Residents of a flat share discuss the purchase of a new vacuum cleaner in Dirt Devil 550 XS.
What new programming areas do you have this year?
Linton: There are a few social programs that we've never done that includes films about people who are doing something with their lives to help others. One of them is called "Doing My Part" and the other is "Powered and the People." The latter looks at the role of individuals, groups of people, communities in society, in the past year-and-a-half. And, I think that's definitely a program that was informed by just our own reflections on recent times, politics, and the pandemic.
We also have a program this year called Stardust, which is about things of a cosmological nature; things related to the limitlessness of the universe, and stories that don't quite reach science fiction, but are in a sense related to connecting with the spiritual or the celestial.
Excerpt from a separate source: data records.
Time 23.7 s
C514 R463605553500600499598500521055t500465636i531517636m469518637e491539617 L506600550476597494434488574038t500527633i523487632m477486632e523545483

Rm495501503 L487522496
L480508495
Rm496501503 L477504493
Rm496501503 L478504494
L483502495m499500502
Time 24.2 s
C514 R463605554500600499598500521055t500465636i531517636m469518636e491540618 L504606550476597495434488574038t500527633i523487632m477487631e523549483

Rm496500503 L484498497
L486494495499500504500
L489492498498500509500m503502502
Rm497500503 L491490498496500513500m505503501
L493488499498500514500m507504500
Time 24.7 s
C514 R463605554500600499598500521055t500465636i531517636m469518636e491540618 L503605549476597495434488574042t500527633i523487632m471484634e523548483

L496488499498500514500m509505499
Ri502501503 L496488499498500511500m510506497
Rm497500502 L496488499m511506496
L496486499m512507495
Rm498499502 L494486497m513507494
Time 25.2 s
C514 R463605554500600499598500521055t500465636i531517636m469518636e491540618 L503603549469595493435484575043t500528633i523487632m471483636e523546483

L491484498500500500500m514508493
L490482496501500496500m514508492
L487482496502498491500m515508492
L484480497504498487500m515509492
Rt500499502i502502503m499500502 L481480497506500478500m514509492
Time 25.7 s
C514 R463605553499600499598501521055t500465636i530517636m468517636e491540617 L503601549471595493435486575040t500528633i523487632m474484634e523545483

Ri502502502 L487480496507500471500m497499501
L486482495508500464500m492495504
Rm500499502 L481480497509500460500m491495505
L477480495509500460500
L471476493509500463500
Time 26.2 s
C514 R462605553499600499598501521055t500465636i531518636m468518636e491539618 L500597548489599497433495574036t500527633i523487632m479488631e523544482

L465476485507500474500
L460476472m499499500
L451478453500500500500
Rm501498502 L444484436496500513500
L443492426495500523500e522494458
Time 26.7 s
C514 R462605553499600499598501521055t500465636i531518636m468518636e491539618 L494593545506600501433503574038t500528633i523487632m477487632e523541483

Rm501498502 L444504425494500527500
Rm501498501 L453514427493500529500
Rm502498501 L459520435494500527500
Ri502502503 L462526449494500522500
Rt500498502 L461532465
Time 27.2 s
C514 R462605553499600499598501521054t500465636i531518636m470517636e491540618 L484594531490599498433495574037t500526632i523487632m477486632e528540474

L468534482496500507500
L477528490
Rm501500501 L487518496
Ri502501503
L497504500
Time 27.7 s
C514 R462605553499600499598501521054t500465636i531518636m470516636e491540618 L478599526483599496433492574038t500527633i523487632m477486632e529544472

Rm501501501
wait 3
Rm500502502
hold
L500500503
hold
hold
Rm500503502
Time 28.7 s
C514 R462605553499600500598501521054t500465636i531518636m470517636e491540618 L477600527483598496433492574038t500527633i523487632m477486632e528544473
That was an interesting program to be able to put together.
Sudeep: I liked the Social Animals program, which has one of my favorite films of the festival — Dirt Devil 550 XS, which is about a group of German people like a commune with families, couples, and single people. They are discussing buying a Dirt Devil vacuum cleaner. It starts off mundane, but then every person in it is so fully realized through this conversation that it becomes really compelling. And you feel like you identify with everybody there and it's such a funny idea that actually becomes very profound.